[101] The struggle for control, as carried on by trade unions, centers
on such matters as methods of wage determination, the employer's right
of discharge, hiring and lay-off, division of work, methods of enforcing
shop discipline, introduction of machinery and division of labor,
transfers of employes, promotions, the union or non-union shop, and
similar subjects.
[102] The first trade societies were organized by shoemakers. (See
above, 4-7.)
[103] See Chapter on "American Shoemakers," in _Labor and
Administration_, by John R. Commons (Macmillan, 1913).

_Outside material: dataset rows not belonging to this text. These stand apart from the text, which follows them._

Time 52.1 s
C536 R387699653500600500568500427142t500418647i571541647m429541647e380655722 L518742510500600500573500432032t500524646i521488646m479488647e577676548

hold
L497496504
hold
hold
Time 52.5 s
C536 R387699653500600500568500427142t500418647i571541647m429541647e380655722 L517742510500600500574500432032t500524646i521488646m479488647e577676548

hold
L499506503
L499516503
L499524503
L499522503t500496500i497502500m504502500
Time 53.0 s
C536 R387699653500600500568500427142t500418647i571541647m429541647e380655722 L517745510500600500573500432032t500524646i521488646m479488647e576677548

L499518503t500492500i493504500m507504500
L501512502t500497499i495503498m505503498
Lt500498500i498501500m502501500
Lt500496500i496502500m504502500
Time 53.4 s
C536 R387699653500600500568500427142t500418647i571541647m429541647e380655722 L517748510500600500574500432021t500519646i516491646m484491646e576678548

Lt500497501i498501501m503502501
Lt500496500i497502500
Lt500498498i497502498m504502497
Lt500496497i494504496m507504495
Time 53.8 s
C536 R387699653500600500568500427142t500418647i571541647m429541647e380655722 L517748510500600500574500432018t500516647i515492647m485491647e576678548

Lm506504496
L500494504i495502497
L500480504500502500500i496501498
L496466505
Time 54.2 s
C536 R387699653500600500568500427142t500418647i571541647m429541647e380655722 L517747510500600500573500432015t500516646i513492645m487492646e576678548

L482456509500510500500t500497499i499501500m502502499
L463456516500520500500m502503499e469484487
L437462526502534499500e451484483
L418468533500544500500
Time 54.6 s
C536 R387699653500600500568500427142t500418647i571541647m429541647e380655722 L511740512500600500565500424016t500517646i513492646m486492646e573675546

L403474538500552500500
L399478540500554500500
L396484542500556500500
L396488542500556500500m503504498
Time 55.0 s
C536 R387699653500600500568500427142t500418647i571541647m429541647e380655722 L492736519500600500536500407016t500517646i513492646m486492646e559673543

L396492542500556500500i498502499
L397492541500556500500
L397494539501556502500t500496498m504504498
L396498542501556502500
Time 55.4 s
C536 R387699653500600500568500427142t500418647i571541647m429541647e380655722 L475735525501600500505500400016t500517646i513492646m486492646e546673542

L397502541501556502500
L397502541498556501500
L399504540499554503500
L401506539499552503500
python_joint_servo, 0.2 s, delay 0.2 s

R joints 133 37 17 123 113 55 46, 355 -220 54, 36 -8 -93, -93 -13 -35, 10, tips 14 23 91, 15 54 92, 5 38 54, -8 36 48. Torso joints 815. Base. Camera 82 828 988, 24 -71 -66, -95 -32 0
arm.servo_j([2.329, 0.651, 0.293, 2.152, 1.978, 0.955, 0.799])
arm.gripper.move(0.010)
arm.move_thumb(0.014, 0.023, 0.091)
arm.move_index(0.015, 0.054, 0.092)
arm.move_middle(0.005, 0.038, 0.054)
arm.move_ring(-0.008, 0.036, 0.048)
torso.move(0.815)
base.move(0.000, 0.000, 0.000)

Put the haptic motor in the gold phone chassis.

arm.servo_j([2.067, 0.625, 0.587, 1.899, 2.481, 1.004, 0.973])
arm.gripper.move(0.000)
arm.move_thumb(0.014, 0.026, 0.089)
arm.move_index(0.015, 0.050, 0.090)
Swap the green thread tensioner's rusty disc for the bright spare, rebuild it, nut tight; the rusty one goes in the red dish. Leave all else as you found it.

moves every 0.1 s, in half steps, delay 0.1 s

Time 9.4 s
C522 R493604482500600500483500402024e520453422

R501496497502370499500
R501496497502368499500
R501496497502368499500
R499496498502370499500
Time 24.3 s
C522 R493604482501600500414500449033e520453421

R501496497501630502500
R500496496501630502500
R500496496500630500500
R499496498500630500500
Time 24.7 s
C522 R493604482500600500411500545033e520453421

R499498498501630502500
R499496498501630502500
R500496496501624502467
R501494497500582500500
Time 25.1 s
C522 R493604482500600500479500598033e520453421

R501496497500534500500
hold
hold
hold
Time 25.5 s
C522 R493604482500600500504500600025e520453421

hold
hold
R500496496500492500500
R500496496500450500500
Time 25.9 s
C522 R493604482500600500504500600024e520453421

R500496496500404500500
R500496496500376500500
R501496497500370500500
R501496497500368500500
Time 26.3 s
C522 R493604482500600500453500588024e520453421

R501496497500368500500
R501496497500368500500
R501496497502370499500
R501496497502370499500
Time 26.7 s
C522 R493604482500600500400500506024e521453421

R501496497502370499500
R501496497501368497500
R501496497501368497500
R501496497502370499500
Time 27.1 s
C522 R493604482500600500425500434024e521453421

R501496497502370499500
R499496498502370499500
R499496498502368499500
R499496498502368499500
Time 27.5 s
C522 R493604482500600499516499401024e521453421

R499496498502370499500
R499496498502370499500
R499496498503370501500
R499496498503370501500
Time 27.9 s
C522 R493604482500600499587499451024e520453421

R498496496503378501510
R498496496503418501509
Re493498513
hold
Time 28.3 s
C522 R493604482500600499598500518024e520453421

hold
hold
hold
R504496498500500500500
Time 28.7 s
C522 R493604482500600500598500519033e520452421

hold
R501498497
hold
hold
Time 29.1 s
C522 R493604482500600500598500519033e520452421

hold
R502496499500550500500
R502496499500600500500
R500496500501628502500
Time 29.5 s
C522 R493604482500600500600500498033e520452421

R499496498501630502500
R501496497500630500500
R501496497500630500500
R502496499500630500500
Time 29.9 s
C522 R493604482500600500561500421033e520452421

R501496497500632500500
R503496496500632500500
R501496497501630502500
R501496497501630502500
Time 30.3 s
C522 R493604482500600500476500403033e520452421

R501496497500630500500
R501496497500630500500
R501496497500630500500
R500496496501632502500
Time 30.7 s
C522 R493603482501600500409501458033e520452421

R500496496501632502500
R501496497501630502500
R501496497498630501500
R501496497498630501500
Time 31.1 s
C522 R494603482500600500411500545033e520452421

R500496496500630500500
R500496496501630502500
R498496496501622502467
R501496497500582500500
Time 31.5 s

[104] See Don D. Lescohier, _The Order of the Knights of St. Crispin_.
[105] See above, 114-116.
CHAPTER 13
THE IDEALISTIC FACTOR
The puzzling fact about the American labor movement is, after all, its
limited objective. As we saw before, the social order which the typical
American trade unionist considers ideal is one in which organized labor
and organized capital possess equal bargaining power. The American trade
unionist wants, first, an equal voice with the employer in fixing wages
and, second, a big enough control over the productive processes to
protect job, health, and organization. Yet he does not appear to wish to
saddle himself and fellow wage earners with the trouble of running
industry without the employer.
But materialistic though this philosophy appears, it is nevertheless the
product of a long development to which the spiritual contributed no less
than the material. In fact the American labor movement arrived at an
opportunist trade unionism only after an endeavor spread over more than
seventy years to realize a more idealistic program.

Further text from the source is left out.